И вот мы снова встретились с Семашко у Наталии Александровны. После смерти Анатолия Васильевича Семашко всячески старался поддержать Наталию Александровну в её стремлении сохранить в доме ту атмосферу, которая была при жизни Луначарского. Николай Александрович, так же как и Луначарский, любил не только театр, но и поэзию – классическую и современную. Он принял горячее участие в подготовке двух домашних вечеров у Наталии Александровны, посвященных памяти Багрицкого и Маяковского.
К участию в этих вечерах я привлекла Володю Яхонтова, который прекрасно читал Маяковского и Багрицкого. Когда-то мы с Яхонтовым побывали у Багрицкого в его загородном доме. Мне запомнилось множество птиц в клетках и особенно попугай, который сначала кричал «Уткин – плохой поэт», а потом «Хозяин болен. Спать пора». На вечере у Розенель было много поэтов. Уткин читал свои стихи, читал стихи Багрицкого. Оказалось, что попугая Багрицкому подарил именно Уткин.

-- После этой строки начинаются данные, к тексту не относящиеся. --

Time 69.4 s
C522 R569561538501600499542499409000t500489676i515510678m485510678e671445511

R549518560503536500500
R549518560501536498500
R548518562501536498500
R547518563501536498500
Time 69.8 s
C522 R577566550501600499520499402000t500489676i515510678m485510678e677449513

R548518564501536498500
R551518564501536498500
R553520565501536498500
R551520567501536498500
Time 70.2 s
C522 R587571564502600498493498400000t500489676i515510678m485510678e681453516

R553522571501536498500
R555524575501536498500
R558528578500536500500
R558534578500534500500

Наталья Александровна читала «Птицелова» – любимые стихи Анатолия Васильевича:
Так идёт весёлый Дидель С палкой, птицей и котомкой Через Гарц, поросший лесом, Вдоль по рейнским берегам. ………………………………………………… Марта, Марта, надо ль плакать, Если Дидель ходит в поле Если Дидель свищет птицам И смеётся невзначай!На вечере памяти Маяковского Наталья Александровна читала его стихи про великих людей. И фамильярные слова про «гребёнку имени Мейерхольда», «мочалку имени Качалова» и «подтяжки имени Семаш-ки» она обращала персонально к каждому из героев стихотворения, сидевших вокруг стола.

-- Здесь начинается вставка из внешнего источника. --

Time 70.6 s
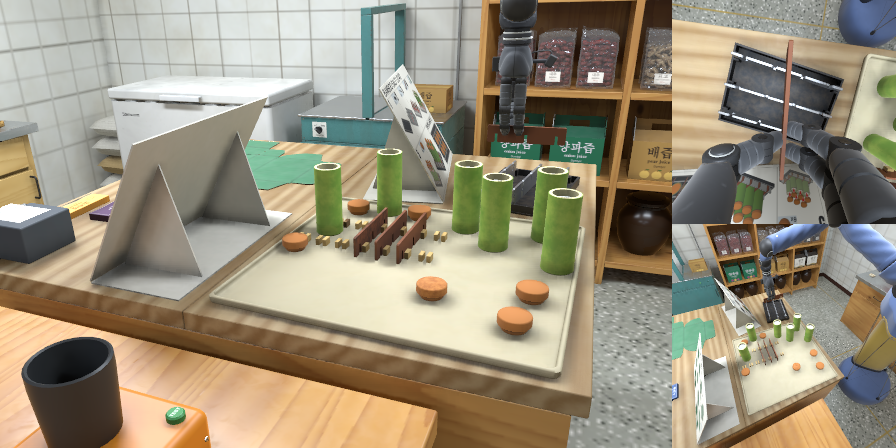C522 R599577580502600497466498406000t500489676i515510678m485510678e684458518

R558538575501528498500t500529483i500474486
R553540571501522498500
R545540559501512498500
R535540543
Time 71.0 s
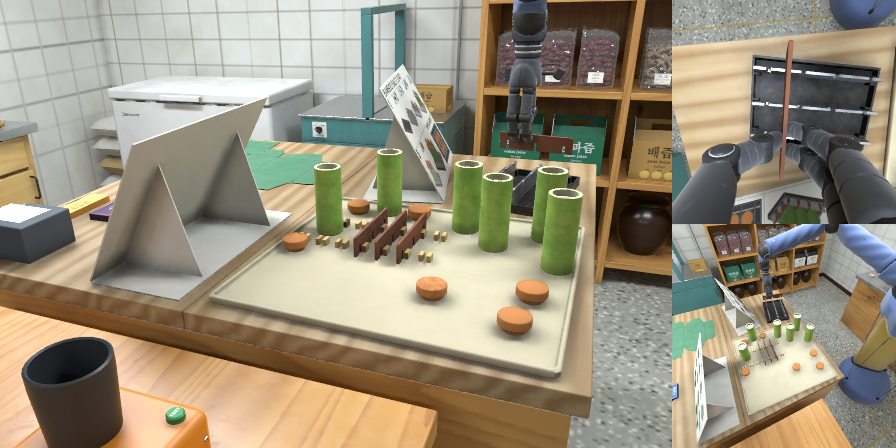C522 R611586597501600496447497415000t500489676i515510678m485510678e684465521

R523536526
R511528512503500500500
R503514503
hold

Была интересная встреча в честь Отто Юльевича Шмидта, которого Луначарские в последний раз принимали вдвоём у себя дома накануне отъезда Шмидта в экспедицию на «Челюскине». Как и тогда, на этой встрече выступили бывшие стипендиаты Луначарского (которых он поддерживал в годы их учёбы из своих личных средств) – Шостакович, Ойстрах, Верочка Дулова, Батурин. Самуил Яковлевич Маршак преподнёс Шмидту свой перевод стихотворения Паоло Яшвили про девочку Ниту, которая мечтает стать полярным штурманом и пишет письмо Шмидту:
Дядя Отто, Пришлите, пожалуйста, ваше фото, Я собираюсь вклеить в тетрадку Все экспедиции по порядку.Синий конверт распечатала Нита И увидала бороду Шмидта. Шмидта такого, как был он на льдине, В тесном конверте с подкладкою синей.
Эти стихи я потом читала на встречах Отто Юльевича с пионерами.
Наталье Александровне я обязана знакомством с Надеждой Алексеевной Пешковой, молодой и весёлой в ту пору. Она была очаровательна, как, впрочем, и много позже, когда в её глазах уже появилась грустинка. Но и в преклонном возрасте она сохранила непосредственность и говорила мне: «Капочка, почему раньше, что бы я ни сказала, все мужчины уверяли: ах, как это верно, как это умно. А теперь молчат. Неужели я раньше была такой умной?» Я её утешала: «Тимоша, не огорчайтесь, со мной произошла такая же история».